Clinical Training Ranked

The University of New Mexico School of Law’s Clinical Education Program ranked ninth in the nation in the 2014 U.S. News & World Report Clinical Program rankings.

“Clinical legal education is growing in importance and relevance to successful entry into the profession," School of Law Dean David Herring said. "As law schools around the country try to enhance their clinical offerings, it is important to be a leader in this area." He noted the program as "pioneering, inclusive and required." 

The University of New Mexico School of Law was one of the first law schools in the country to create a mandatory in-house, live-client clinic where students earn law school credit while representing real clients under the supervision of tenured and tenure-track faculty. UNM Law is committed to preparing its graduates to the fullest extent possible for the practice of law and our Clinical Program plays a key role creating practice-ready law graduates, Herring said.

Working in multidisciplinary teams in the clinics, students enhance their legal practice skills through hands-on learn problem solving and skill-building client relations.
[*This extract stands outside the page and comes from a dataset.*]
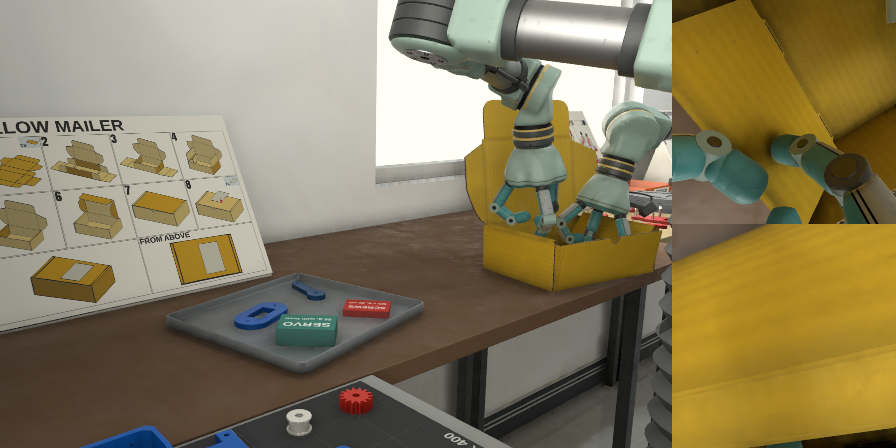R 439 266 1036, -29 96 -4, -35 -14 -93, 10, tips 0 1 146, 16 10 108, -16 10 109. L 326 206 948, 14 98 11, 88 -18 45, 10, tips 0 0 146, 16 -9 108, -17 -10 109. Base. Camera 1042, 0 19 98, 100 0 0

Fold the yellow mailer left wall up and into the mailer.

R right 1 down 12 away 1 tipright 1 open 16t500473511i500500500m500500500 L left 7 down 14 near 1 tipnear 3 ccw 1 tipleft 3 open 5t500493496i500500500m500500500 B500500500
UNM Law students have appeared in Metropolitan Court, District Courts, Tribal Courts, the New Mexico Court of Appeals and the New Mexico Supreme Court as part of their clinical training. The UNM School of Law Clinical Education Program currently offers four areas of focus including, Business and Tax, Community Lawyering, Law Practice, and Southwest Indian Law to ensure students are client-ready upon graduation.

“We are proud of our long tradition of serving as national leaders in clinical legal education. We look forward to providing each of our law students with the opportunity to serve clients and our community,” said April Land, associate dean for Clinical Affairs. The UNM Law Clinical Program has consistently ranked at or near the top ten in the country since its inception.